Et pourtant, quelque chose manque toujours. Ici encore, c’est du côté technique qu’il faut chercher une réponse. Le film recourt au  de-aging, un procédé qui consiste à filmer le vrai Harrison Ford et à rajeunir numériquement son visage. Mais si The Irishman de Martin Scorsese (2019) nous a enseigné une leçon, c’est qu’on a beau rajeunir un acteur, on ne peut pas gommer la vieillesse dans sa manière de se mouvoir, de marcher, de parler. En témoignaient les corps expérimentaux de De Niro et Pacino. Même constat pour Harrison Ford qui, sous le lifting numérique, reste un octogénaire qui se meut et parle comme tel. Le charme, l’aura et la vitalité qui ont fait la légende de l’acteur ont disparu. Harrison Ford ne peut plus se réinventer, seulement se rejouer.

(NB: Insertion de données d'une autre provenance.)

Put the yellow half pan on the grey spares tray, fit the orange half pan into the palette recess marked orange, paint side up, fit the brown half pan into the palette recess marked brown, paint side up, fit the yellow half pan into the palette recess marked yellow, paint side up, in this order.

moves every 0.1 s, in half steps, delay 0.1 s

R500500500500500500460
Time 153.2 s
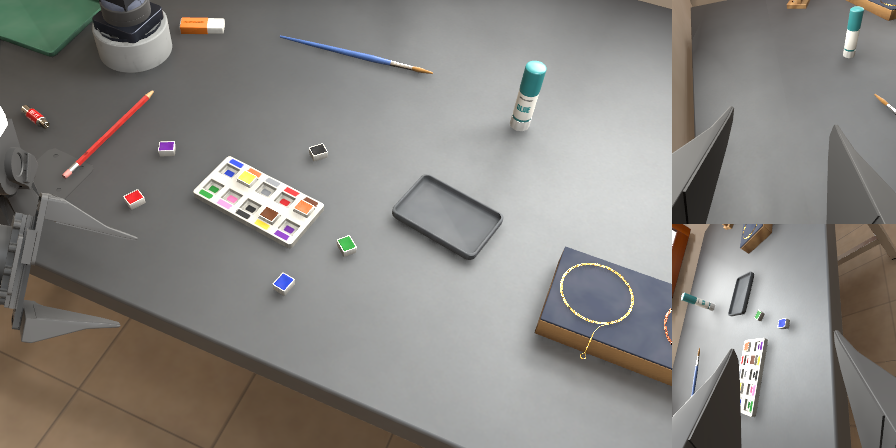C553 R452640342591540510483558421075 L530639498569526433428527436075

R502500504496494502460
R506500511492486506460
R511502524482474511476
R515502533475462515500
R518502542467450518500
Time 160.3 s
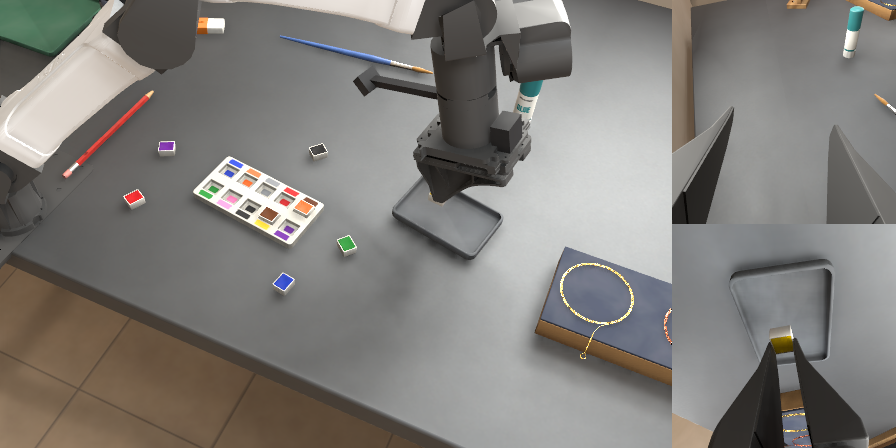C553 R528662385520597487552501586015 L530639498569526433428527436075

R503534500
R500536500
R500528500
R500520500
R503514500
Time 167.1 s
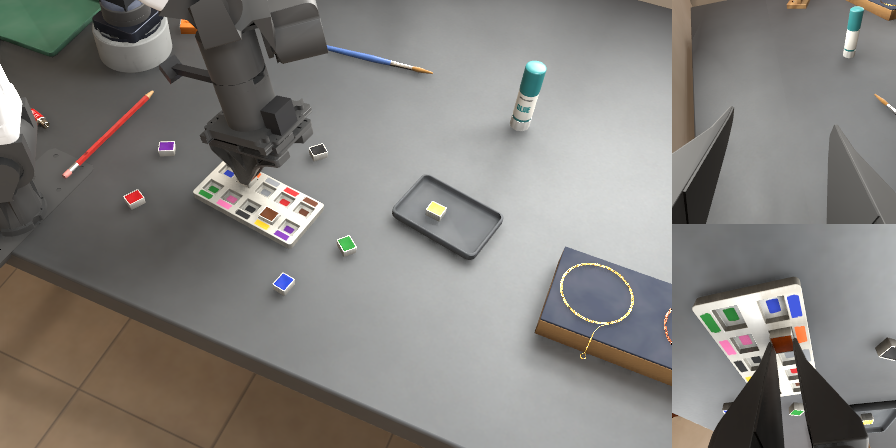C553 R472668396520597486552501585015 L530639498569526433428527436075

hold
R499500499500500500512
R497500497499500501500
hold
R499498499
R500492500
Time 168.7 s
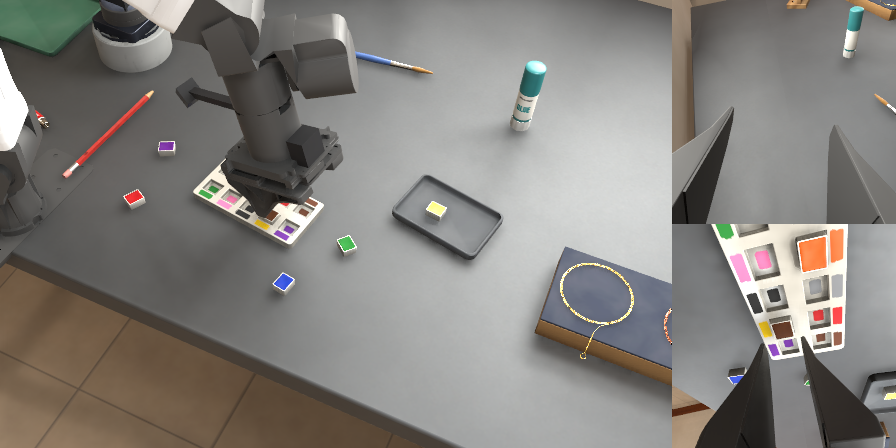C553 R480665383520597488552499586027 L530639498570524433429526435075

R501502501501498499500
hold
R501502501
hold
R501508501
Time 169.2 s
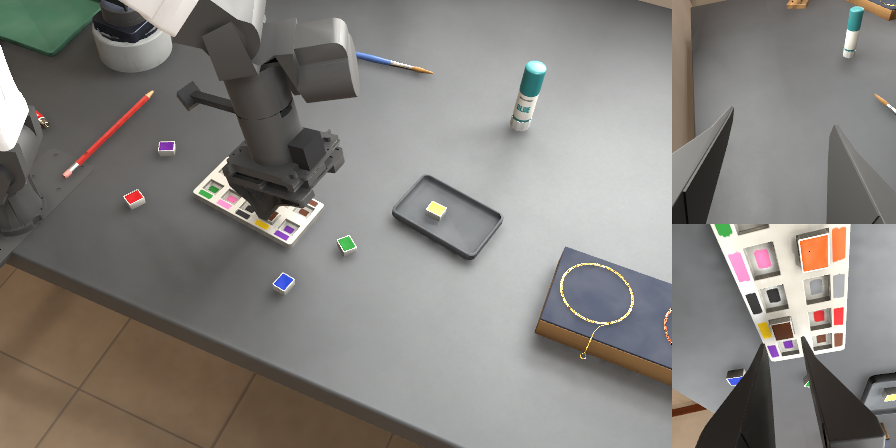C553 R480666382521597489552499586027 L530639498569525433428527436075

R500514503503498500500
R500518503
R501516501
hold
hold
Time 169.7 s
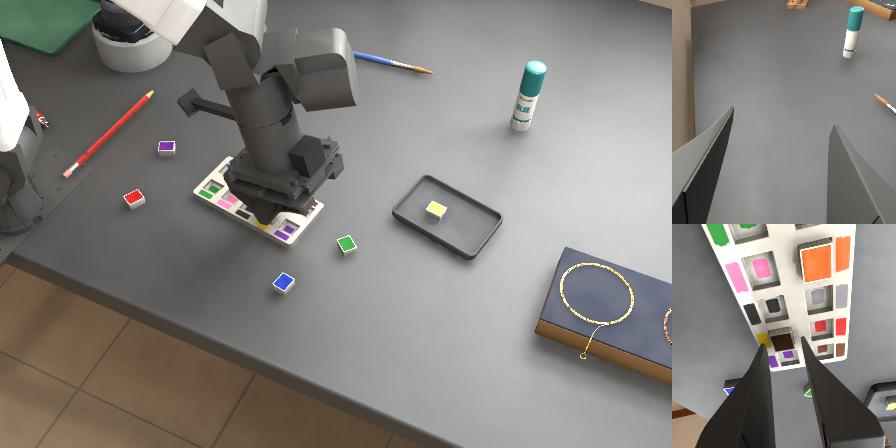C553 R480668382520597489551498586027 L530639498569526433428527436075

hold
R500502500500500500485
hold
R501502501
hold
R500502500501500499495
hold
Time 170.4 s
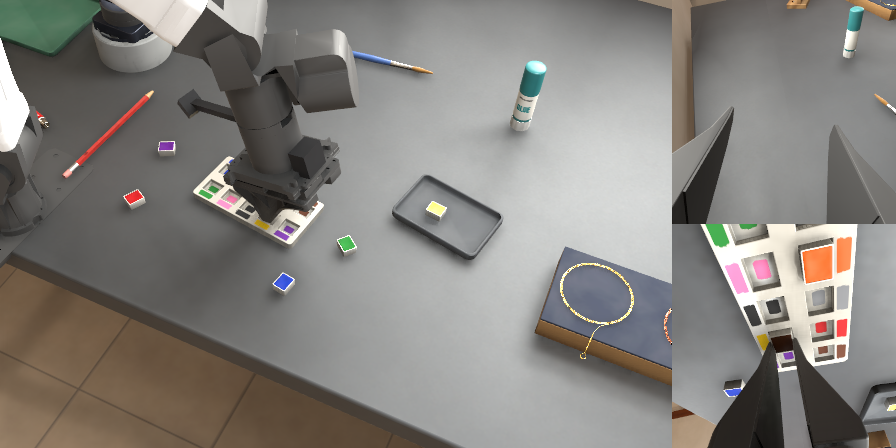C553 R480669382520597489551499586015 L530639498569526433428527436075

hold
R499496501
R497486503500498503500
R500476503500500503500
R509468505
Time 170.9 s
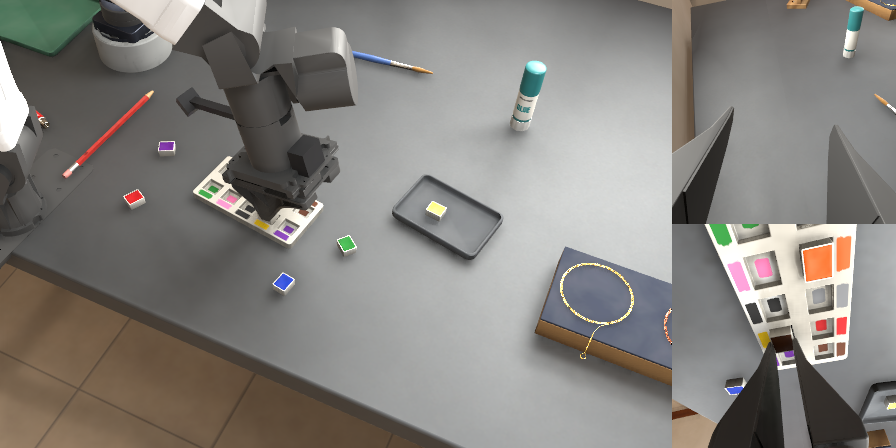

Si le deepfake a résisté si longtemps au cinéma, c’est peut-être parce que la vérité qu’il contient est implacable : il n’y a rien de l’autre côté du miroir. On pourra toujours pousser plus loin l’artifice, palier la technique, trouver des subterfuges, on ne peut pas ressusciter une âme disparue. Dans les images, quelque chose manquera toujours. La mélancolie est définie comme un sentiment de perte, sans qu’on sache ce qui est perdu. Le deepfake, qui fait trembler Hollywood et les médias, ne serait-il en réalité qu’une machine complexe de mélancolie ? Une technologie futuriste finalement capable de ne produire que des images du passé pour tenter de faire revenir un monde à jamais enfui.

I.A. PLAYLIST

Une téléréalité entièrement en deep fake où des (fausses) célébrités se livrent des guerres de voisinage. La saveur du pitch n’a d’égal que la limite du dispositif qui, passé l’effet waouh, renvoie inévitablement au constat que l’I.A., sous toutes ses formes, n’est aujourd’hui qu’un outil, certes très puissant, mais qui ne comble pas le manque d’imagination de ceux qui s’en servent.

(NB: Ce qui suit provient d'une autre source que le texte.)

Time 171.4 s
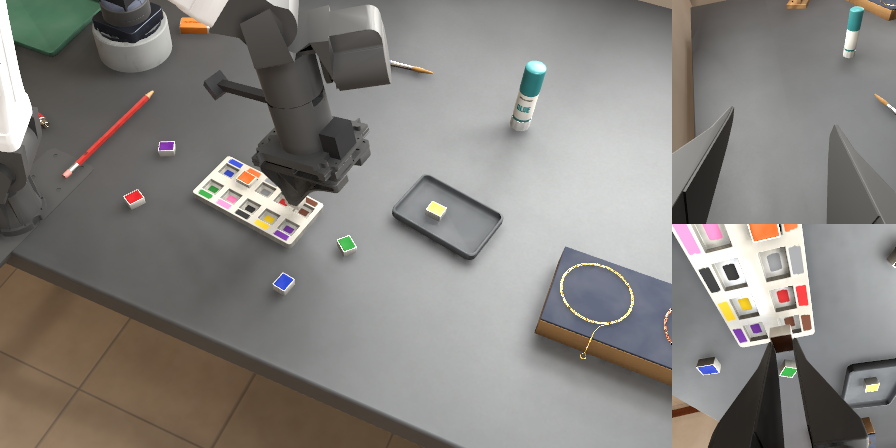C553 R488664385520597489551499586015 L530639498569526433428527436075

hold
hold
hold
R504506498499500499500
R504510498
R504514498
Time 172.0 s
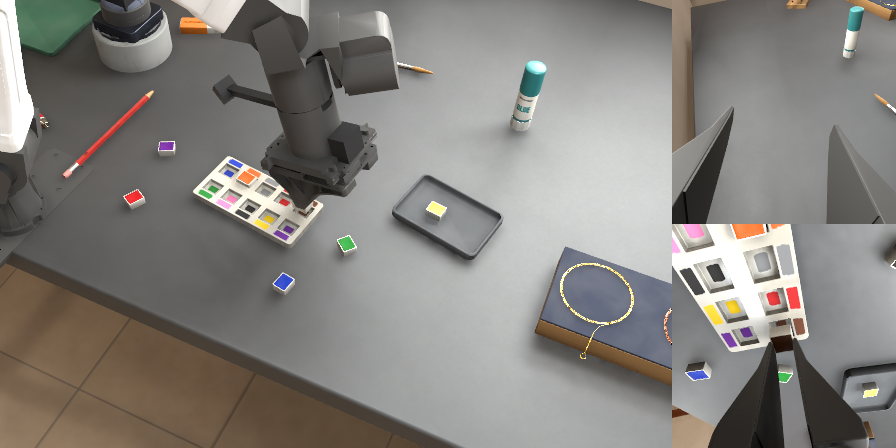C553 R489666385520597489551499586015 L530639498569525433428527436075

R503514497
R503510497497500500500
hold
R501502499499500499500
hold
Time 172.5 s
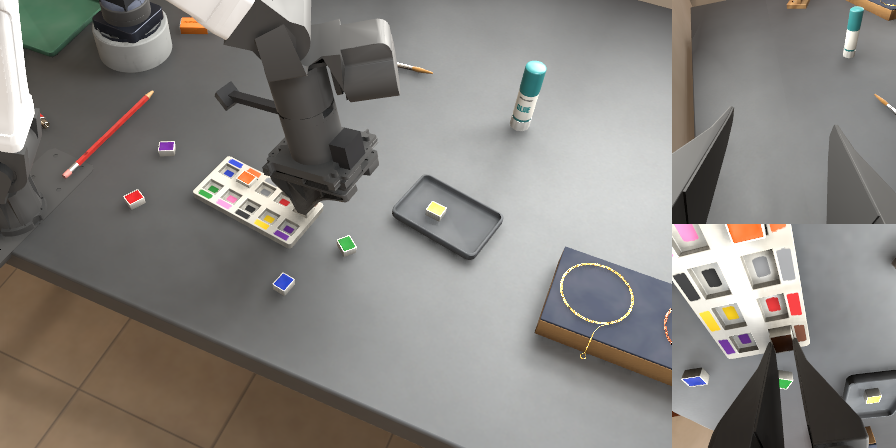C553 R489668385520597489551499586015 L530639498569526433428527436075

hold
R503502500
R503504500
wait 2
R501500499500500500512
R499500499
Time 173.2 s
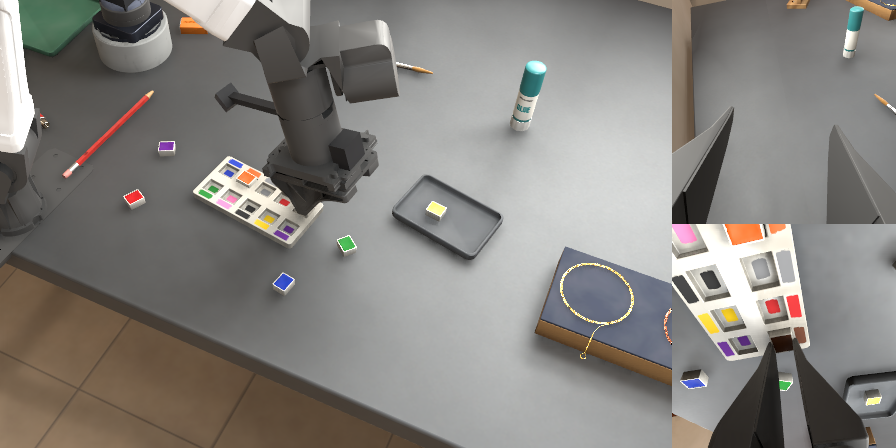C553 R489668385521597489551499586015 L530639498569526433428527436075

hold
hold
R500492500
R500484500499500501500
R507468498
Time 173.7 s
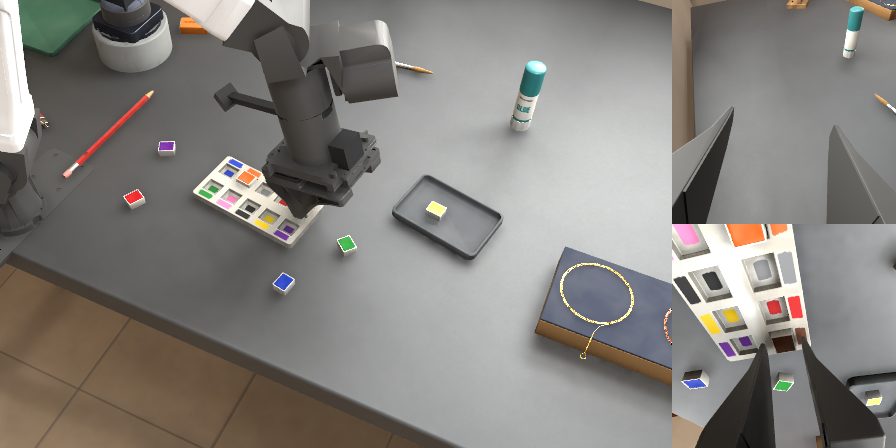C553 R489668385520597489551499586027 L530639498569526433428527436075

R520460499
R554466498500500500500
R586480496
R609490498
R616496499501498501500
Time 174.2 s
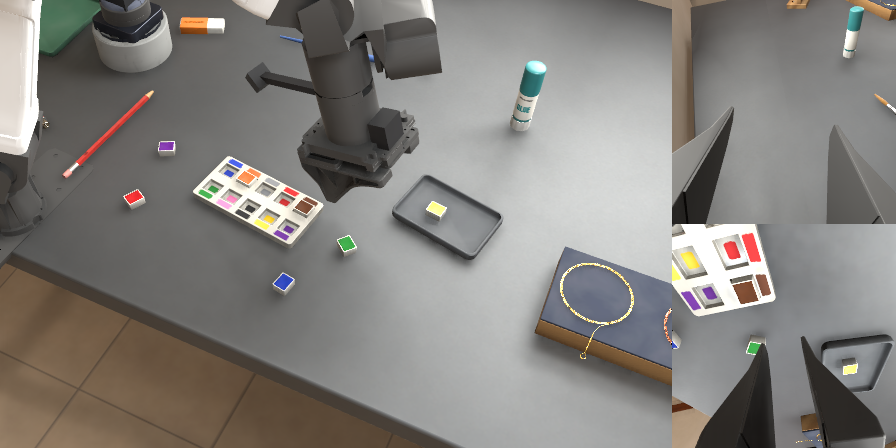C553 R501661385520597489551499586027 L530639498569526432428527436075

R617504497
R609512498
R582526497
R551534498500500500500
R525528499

La vidéo “leakée” du moteur de jeu du prochain GTA fait une démonstration impressionnante de la gestion des fluides. Voir simplement de l’eau s’écouler de manière (presque) réaliste dans un labyrinthe de plages virtuelles est déjà profondément mélancolique. Ajoutez-y l’errance d’un crash dummie sans visage qui joue à se noyer et il ne manquerait plus qu’une voix off anémiée pour faire le prochain film de Poggi et Vinel.

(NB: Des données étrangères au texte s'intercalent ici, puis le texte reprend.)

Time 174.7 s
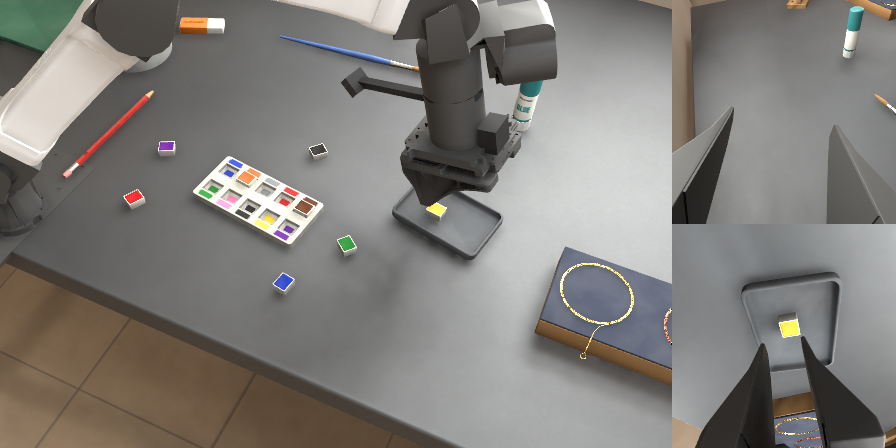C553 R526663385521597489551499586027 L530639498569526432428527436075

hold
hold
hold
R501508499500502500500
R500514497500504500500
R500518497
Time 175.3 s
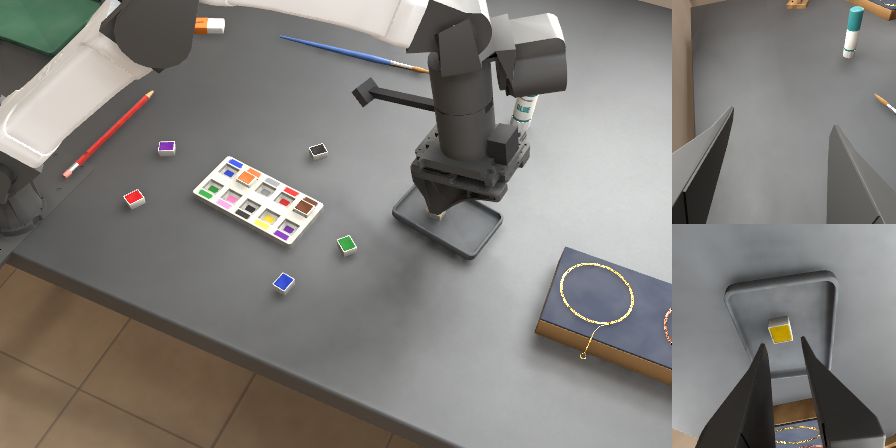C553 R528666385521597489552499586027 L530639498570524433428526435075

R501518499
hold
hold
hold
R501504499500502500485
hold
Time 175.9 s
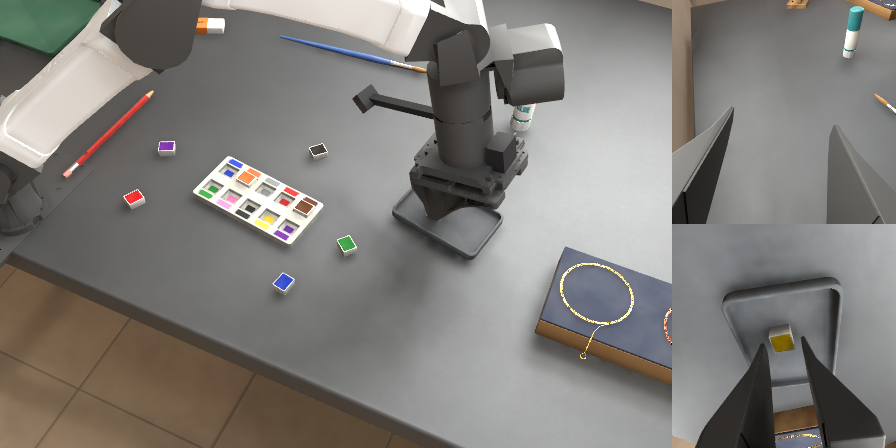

En 2017, la publication anonyme sur Youtube de cette websérie de 25 épisodes interrogeait les spectateurs : s’agit-il d’une fiction ou bien d’une véritable creepy pasta, ces légendes urbaines du Web ? Dans ce faux Let’s Play - vidéos où un joueur fait la démonstration d’un jeu -, le narrateur se propose de tester une démo Playstation des nineties, reçue mystérieusement par la poste. Mais rapidement le jeu buggue et le petit avatar coloré se retrouve dans une enfilade d’espaces liminaux, infra-monde lynchien où des I.A. errent telles des damnés des pixels. Au fil d’une enquête vertigineuse se dessinent les contours d’un récit familial torturé sur les traumatismes de l’enfance, qui hante encore longtemps après.